Zamieszki w chińskiej fabryce iPhonów. Pracownicy walczą o pensje
Fot. shutterstock.Protesty w fabryce wywołała polityka zarządu Foxconn, firmy która odpowiada za niemal 70 proc. dostaw telefonów z nadgryzionym jabłkiem. Na początku listopada w strefie ekonomicznej miasta Zhengzhou, gdzie znajduje się fabryka firmy Foxconn, zanotowano podwyższoną liczbę zachorowań na Covid-19.
Demonstracje głodujących pracowników
W związku z chińską polityką „zero-covid” fabryka zawiesiła działalność, a pracę w niej chwilowo straciło nawet 200 tys. osób. Ogólna liczba zatrudnionych według magazynu New York Times liczyła nawet 350 tys. osób. Firma wystosowała obietnicę wypłat specjalnych premii dla pracowników, jednak po czasie wycofała się z wcześniejszych deklaracji.
To wywołało protesty w fabryce i w mieście Zhengzhou. Na filmach zamieszczonych w mediach społecznościowych pracowników widoczne jest przemocowe tłumienie demonstracji przez policjantów.

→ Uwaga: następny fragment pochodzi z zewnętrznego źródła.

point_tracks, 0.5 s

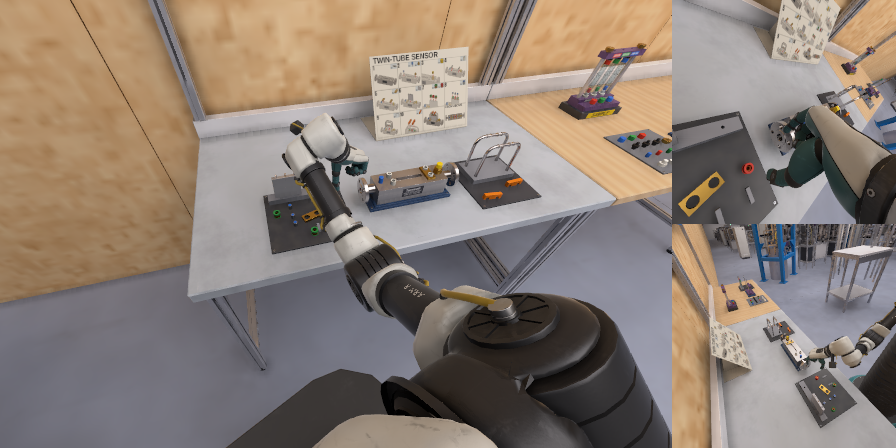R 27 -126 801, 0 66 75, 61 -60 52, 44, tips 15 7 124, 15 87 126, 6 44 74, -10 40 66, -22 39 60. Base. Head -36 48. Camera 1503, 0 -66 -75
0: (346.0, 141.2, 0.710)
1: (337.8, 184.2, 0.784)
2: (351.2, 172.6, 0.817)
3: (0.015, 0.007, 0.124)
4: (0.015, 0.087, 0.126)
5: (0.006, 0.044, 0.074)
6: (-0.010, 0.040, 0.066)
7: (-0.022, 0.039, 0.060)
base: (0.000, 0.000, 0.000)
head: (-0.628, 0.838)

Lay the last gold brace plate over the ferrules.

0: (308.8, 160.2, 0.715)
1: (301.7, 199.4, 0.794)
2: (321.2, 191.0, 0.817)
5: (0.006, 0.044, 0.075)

Pracownicy Foxconn domagali się m.in. wypłacenia obiecanych bonusów, ale też zaległych pensji. Zwracali uwagę, że nie otrzymali wcześniej zagwarantowanej żywności, która w ich relacji nie docierała do kampusu fabryki w trakcie lockdownu, co sprawiło, że głodowali.

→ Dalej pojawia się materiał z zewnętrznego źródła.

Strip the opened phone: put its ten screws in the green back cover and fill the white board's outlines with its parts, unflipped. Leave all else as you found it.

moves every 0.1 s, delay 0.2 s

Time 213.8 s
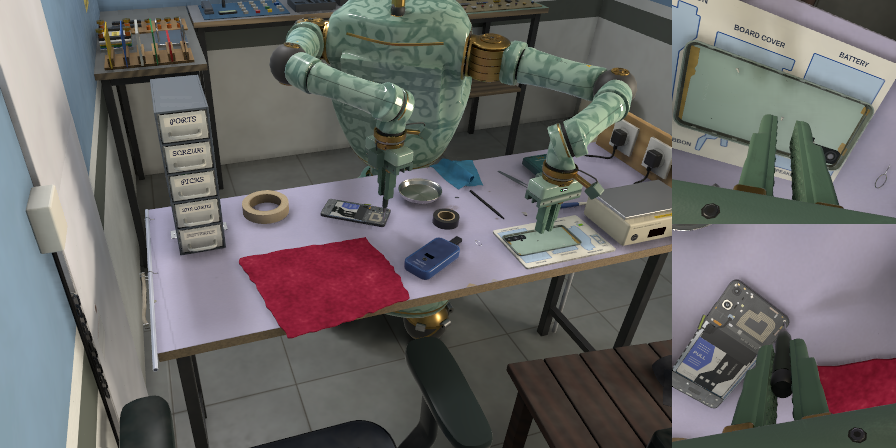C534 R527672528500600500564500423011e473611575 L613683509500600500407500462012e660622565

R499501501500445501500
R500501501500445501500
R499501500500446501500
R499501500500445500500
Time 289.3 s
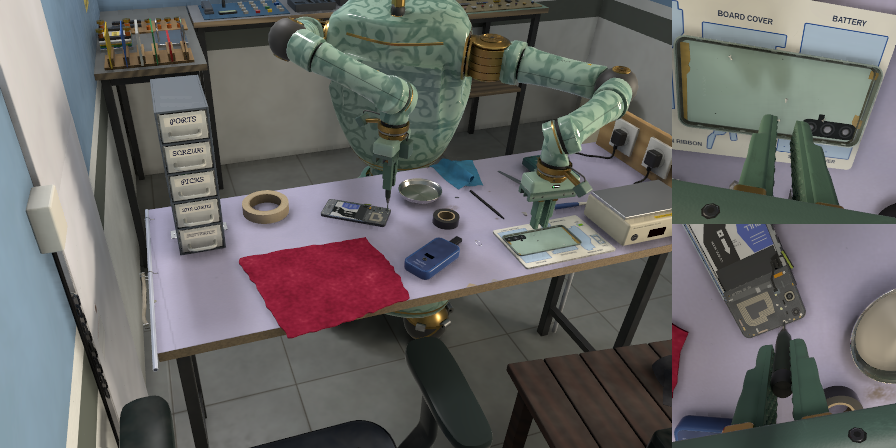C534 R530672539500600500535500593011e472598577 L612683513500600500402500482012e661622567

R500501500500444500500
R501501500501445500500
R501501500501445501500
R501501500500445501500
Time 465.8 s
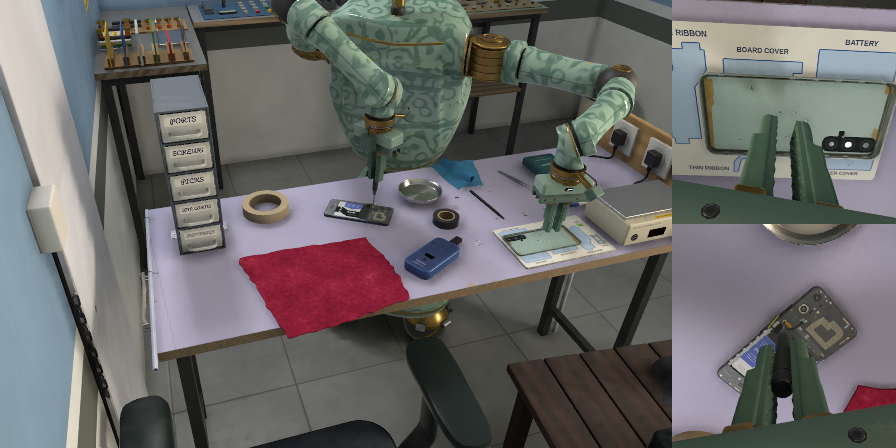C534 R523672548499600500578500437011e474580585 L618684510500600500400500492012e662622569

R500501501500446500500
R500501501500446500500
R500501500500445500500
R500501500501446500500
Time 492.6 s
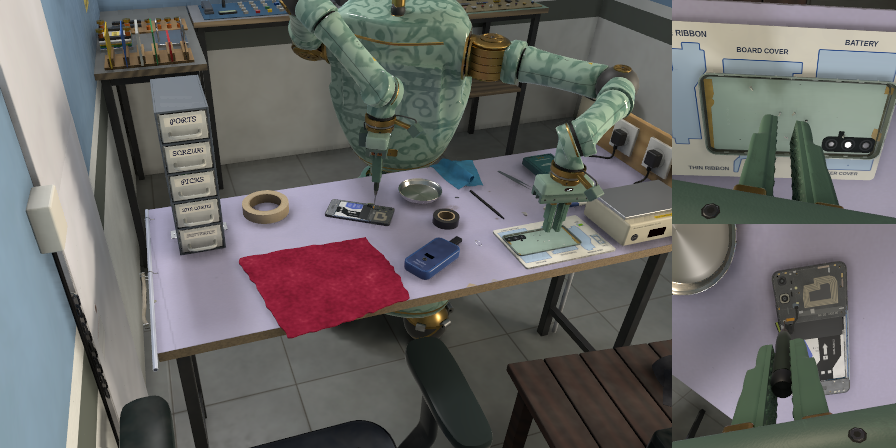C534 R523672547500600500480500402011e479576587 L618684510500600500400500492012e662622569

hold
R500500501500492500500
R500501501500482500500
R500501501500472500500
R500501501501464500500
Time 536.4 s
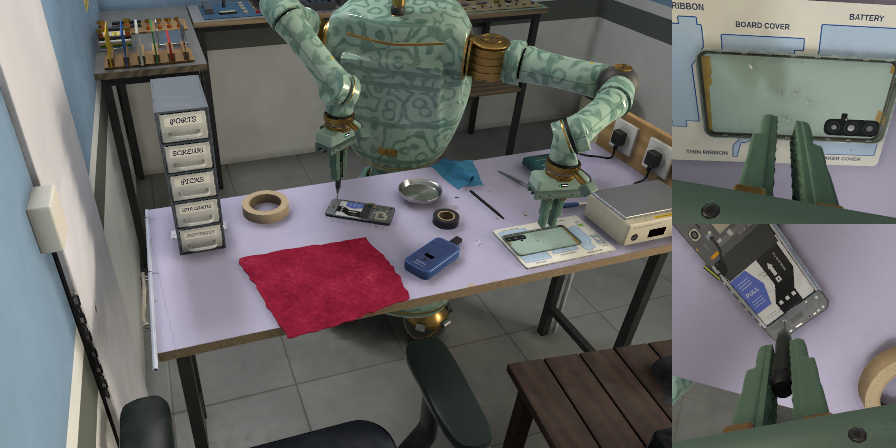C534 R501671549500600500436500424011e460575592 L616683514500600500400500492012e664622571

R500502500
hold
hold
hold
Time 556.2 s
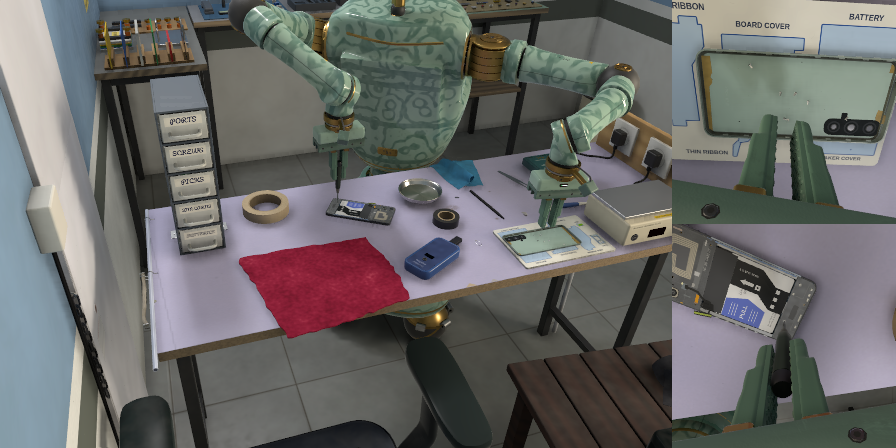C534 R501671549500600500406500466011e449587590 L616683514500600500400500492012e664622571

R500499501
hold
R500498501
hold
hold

Setki pracowników, jak podają międzynarodowe agencje informacyjne, w środową noc protestowało ze względu na warunki w twardej izolacji (m.in. braki żywności w kampusie fabryki) oraz niewypłacone premie i pensje. Właśnie pokaźnym wynagrodzeniami (3500 dol. za dwa miesiące pracy) Foxconn miał w ostatnich tygodniach przyciągać nowych pracowników.
Foxconn łamie obietnice
O sprawie poinformował Finnacial Times. Jenny Chan ekspertka ds. pracy w Chinach cytowana przez magazyn zauważa, że Foxconn nie ma dobrej opinii.
– Foxconn obiecał duże pieniądze – do 15 tys. juanów miesięcznie – aby szybko zatrudnić tysiące nowych pracowników, ale wydaje się, że te obietnice nie zmaterializowały się. Dlatego pracownicy byli tak rozczarowani – mówiła Jenny Chan, ekspertka ds. pracy w Chinach z Hong Kong Polytechnic University. – Firma jest znana z tego, że twierdzi, iż zapewnia wysokie płace, a następnie łamie swoje obietnice – oceniła.
Po interwencji Appla, który wysłał na miejsce specjalny zespół do zbadania sprawy Foxconn przeprosił pracowników za „błędną komunikację”. Obiecał też, że będzie honorować swoje zobowiązania.
- Nasz zespół przyjrzał się sprawie i odkrył, że podczas procesu wdrażania nowych pracowników wystąpił błąd techniczny. (...) Przepraszamy za błąd w systemie i gwarantujemy, że rzeczywiste wynagrodzenie będzie takie samo jak uzgodnione i zapisane na oficjalnych plakatach rekrutacyjnych – przekazał Foxconn na nagraniu skierowanym do pracowników, do którego dotarł "FT".
Apple twierdzi, że wciąż bada sprawę. "Analizujemy sytuację i ściśle współpracujemy z Foxconnem, aby zapewnić, że obawy ich pracowników zostaną rozwiązane" poinformowała korporacja.
Tymczasem protesty pracowników negatywnie odbiły się na wynikach Foxconn na giełdzie. Zarząd Foxconn, w akcie depseracji, zaproponował nawet wypłacenie premii protestujacym pracownikom, byleby opuścili fabrykę i wrócili na kwarantannę.
Pracownicy dalej głodują
Jak podała stacja BBC umowy zostały przekształcone, jednak nie ma gwarancji, że pieniądze trafią do pracowników. Brytyjski nadawca przewiduje też dalsze problemy z dostawami jedzenia do głodujących pracowników.
Wiadomo już, że z powodu protestów i przerwy w pracy fabryki dostawy iPhonów na cały świat będą opóźnione. Szczególnie jeśli chodzi o najnowszy model słynnych smartfonów, czyli iPhona14.
Ceny urządzeń produkowanych przez markę Apple niedawno wzrosły w Polsce, co miało być uzasadnione umocnieniem amerykańskiego dolara.